Speaker Spotlight: Are we using our full intelligence?
EDITOR’S NOTE: Every year, the National Safety Council Congress & Expo features some of the top thought-leaders and motivators in the occupational safety and health community. Safety+Health has invited the most highly rated presenters to contribute to this monthly column. For more on this year’s event, visit congress.nsc.org.
When it comes to being “smart enough,” we often think only about IQ.
Intelligence is the ability to think, learn from experience, solve problems and adapt to new situations. As safety experts, we need multiple types of intelligence to do our jobs effectively.
Technical knowledge and skills serve as foundations to manage safety issues, hazards, risks and controls, and program components. But taking safety and health to the next level can’t be done with intellectual intelligence alone. We need leadership skills based on other aspects of intelligence, such as emotion and culture.
Emotional intelligence
Although intellectual intelligence typically isn’t something we can greatly change or improve, it has been proven that we can enhance other realms of intelligence, such as emotional intelligence.
A research briefing recently published in the Oxford Review, “How Managers Develop Emotional Intelligence and Apply It,” explains how having high-level emotional intelligence has many benefits, including greater leadership ability, decision-making skills and personal well-being, and less occupational stress and staff turnover. Emotional intelligence research cited in the Harvard Business Review states that five components or characteristics are at work:
Self-awareness. The critical knowledge and understanding of one’s own strengths and weaknesses, combined with the ability to receive feedback and adapt as needed.
Self-regulation. The ability to express one’s self in an authentic, respectful, tactful way without inappropriate emotional reactions.
Motivation. Based on intrinsic motivation, understanding what motivates you and others, and being driven by personal fulfillment vs. extrinsic motivators.
Empathy. The ability to understand how another person feels and experiences the world, and then responding appropriately by being curious and understanding, offering encouragement, reflecting emotions, and practicing kindness.
Social (people) skills. The ability to build rapport with and gain the trust of others.
We can strengthen certain aspects of our emotional intelligence by focusing and working on each of these components. For example, examine and take personal inventory of your strengths and weaknesses to increase self-awareness. Having emotional intelligence helps us safety professionals be more effective in leading people and managing the safety management system and initiatives. The more emotional intelligence we have, the more influential we can be as leaders.
Cultural intelligence
Similarly, the more we understand other people and their definitions of the world and safety, the stronger our empathy, self-regulation, motivation and social skills will be.

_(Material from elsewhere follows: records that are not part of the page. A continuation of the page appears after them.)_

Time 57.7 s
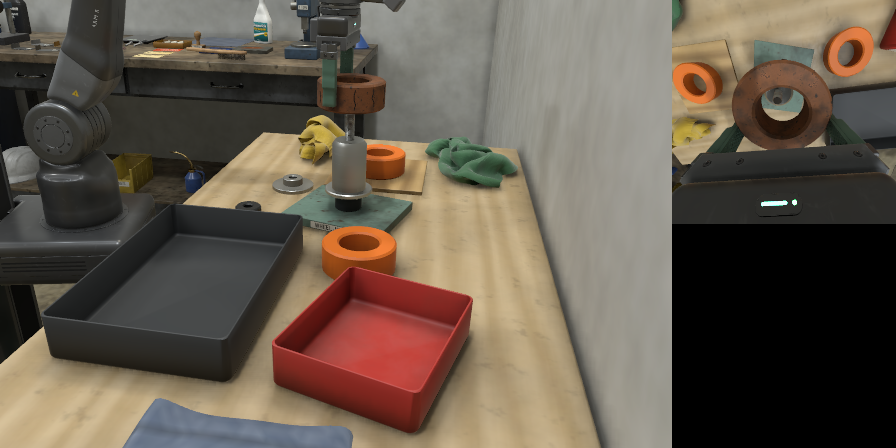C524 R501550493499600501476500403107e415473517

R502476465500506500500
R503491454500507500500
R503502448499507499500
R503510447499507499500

Geert Hofstede, a Dutch researcher of culture and its effects on occupational health and safety, defined “culture” as the collective mental programming of the human mind, which influences patterns of thinking and distinguishes one group of people from another.
Cultural diversity can have a positive influence in the workplace (e.g., various skills, abilities and viewpoints) and adds value by using skills from different cultural groups. However, if diversity isn’t taken into consideration and strategically dealt with, this can lead to miscommunication, ambiguity, complexity and confusion, dysfunctional adaptation behaviors, and increased risk of injury and incident.

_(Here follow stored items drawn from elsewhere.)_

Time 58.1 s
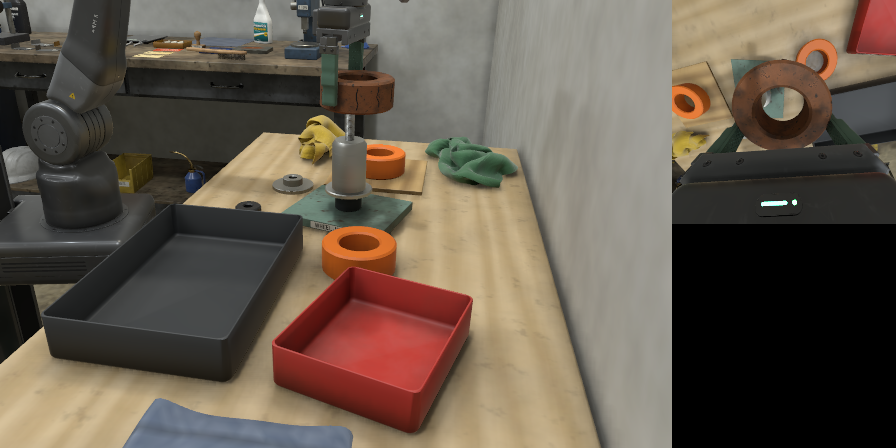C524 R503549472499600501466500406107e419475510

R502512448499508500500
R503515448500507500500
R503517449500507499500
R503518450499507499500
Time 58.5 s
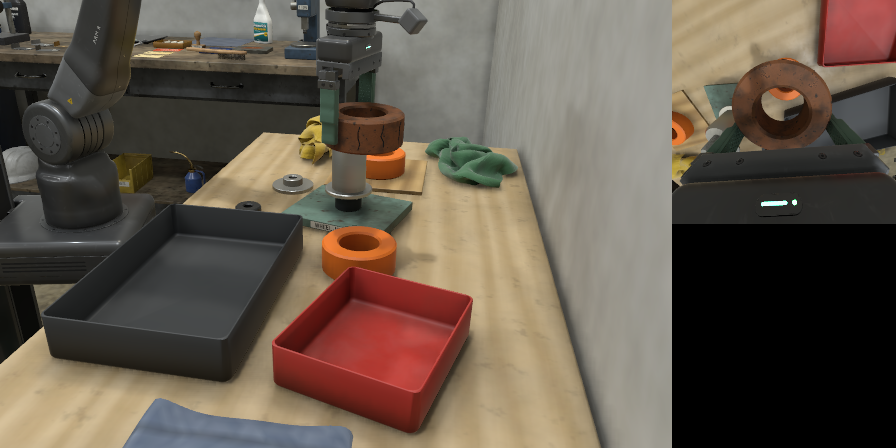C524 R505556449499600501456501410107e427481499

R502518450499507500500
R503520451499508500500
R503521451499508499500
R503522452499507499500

The more information we have to help us understand the cultural preference and dimension, such as orientation toward people and relationship, orientation toward hierarchy, indirect or direct communication preference, time orientation, gender roles, personal space, and nonverbal communication, the better prepared we are to have appropriate interactions and develop our initiatives, communications and training to suit the needs of everyone.

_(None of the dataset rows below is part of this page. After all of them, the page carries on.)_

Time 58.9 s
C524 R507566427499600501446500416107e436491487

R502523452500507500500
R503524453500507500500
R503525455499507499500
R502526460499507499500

This article represents the views of the author and should not be construed as a National Safety Council endorsement.
Eldeen Pozniak is a Canadian-registered safety professional, certified health and safety consultant, certified health and safety management system auditor, fellow of the International Institute of Risk and Safety Management, and chartered member of the Institution of Occupational Safety and Health in the United Kingdom.